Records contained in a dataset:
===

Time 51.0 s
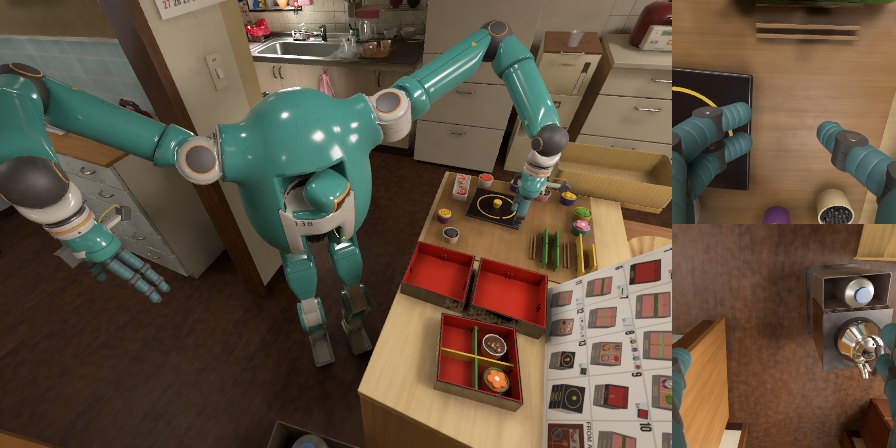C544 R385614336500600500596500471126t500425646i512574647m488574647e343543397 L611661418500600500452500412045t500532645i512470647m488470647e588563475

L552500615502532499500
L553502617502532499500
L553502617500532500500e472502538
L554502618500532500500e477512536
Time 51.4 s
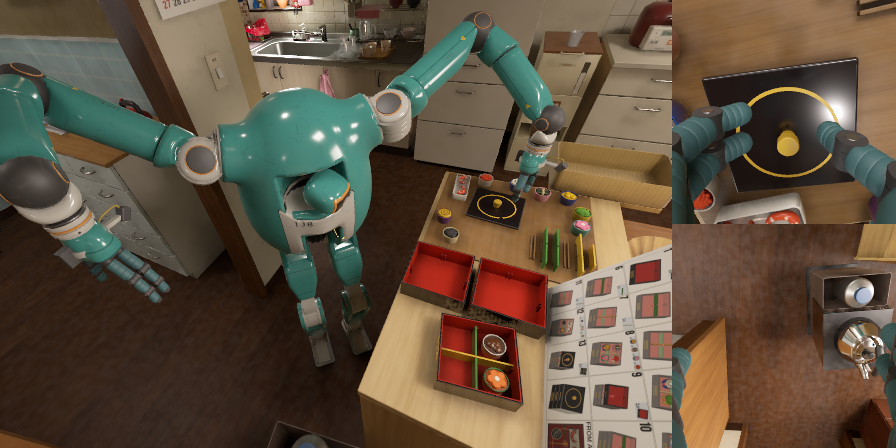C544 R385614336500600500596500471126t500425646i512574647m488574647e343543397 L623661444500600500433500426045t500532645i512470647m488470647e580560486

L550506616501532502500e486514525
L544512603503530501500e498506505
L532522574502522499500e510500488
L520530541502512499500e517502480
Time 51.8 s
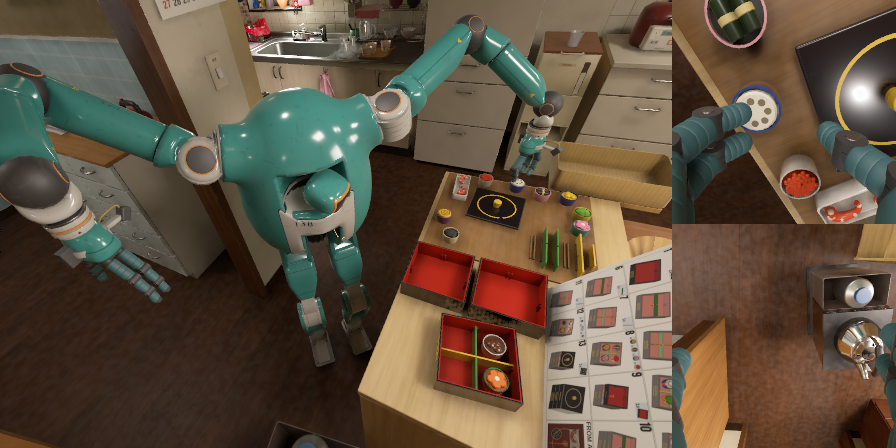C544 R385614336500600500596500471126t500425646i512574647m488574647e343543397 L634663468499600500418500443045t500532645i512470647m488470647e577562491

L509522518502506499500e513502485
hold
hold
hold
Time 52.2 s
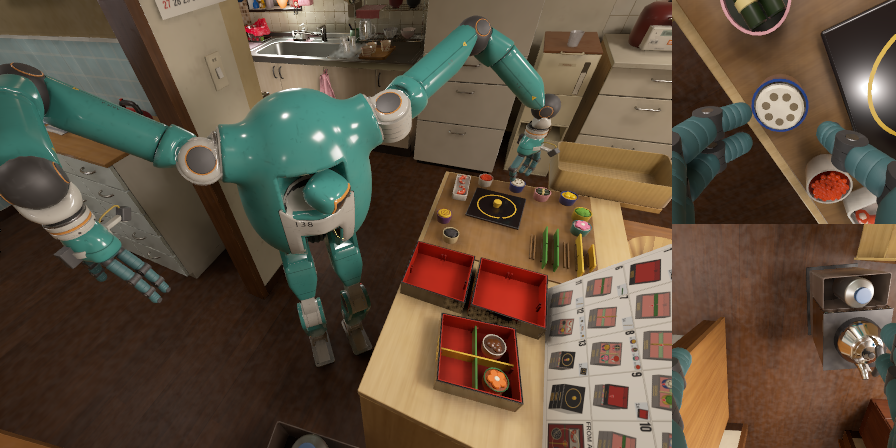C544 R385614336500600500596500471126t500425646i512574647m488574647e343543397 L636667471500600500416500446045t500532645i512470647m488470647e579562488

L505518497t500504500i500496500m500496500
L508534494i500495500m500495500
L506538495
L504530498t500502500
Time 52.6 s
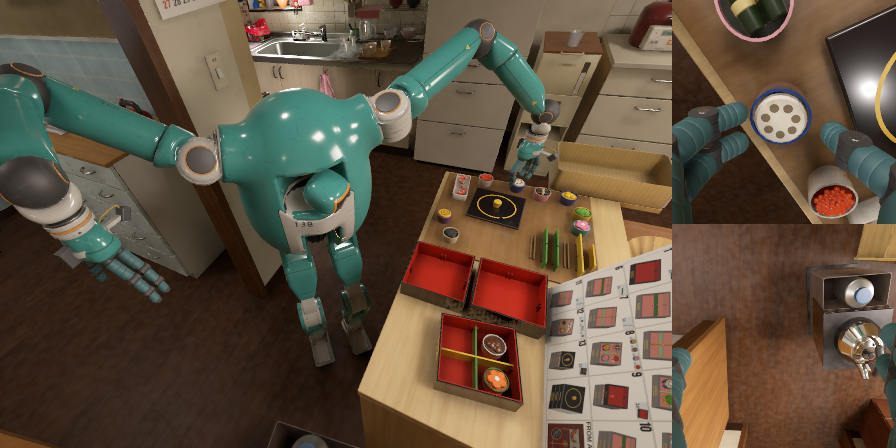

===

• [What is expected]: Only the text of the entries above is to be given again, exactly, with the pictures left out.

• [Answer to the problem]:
Time 51.0 s
C544 R385614336500600500596500471126t500425646i512574647m488574647e343543397 L611661418500600500452500412045t500532645i512470647m488470647e588563475

L552500615502532499500
L553502617502532499500
L553502617500532500500e472502538
L554502618500532500500e477512536
Time 51.4 s
C544 R385614336500600500596500471126t500425646i512574647m488574647e343543397 L623661444500600500433500426045t500532645i512470647m488470647e580560486

L550506616501532502500e486514525
L544512603503530501500e498506505
L532522574502522499500e510500488
L520530541502512499500e517502480
Time 51.8 s
C544 R385614336500600500596500471126t500425646i512574647m488574647e343543397 L634663468499600500418500443045t500532645i512470647m488470647e577562491

L509522518502506499500e513502485
hold
hold
hold
Time 52.2 s
C544 R385614336500600500596500471126t500425646i512574647m488574647e343543397 L636667471500600500416500446045t500532645i512470647m488470647e579562488

L505518497t500504500i500496500m500496500
L508534494i500495500m500495500
L506538495
L504530498t500502500
Time 52.6 s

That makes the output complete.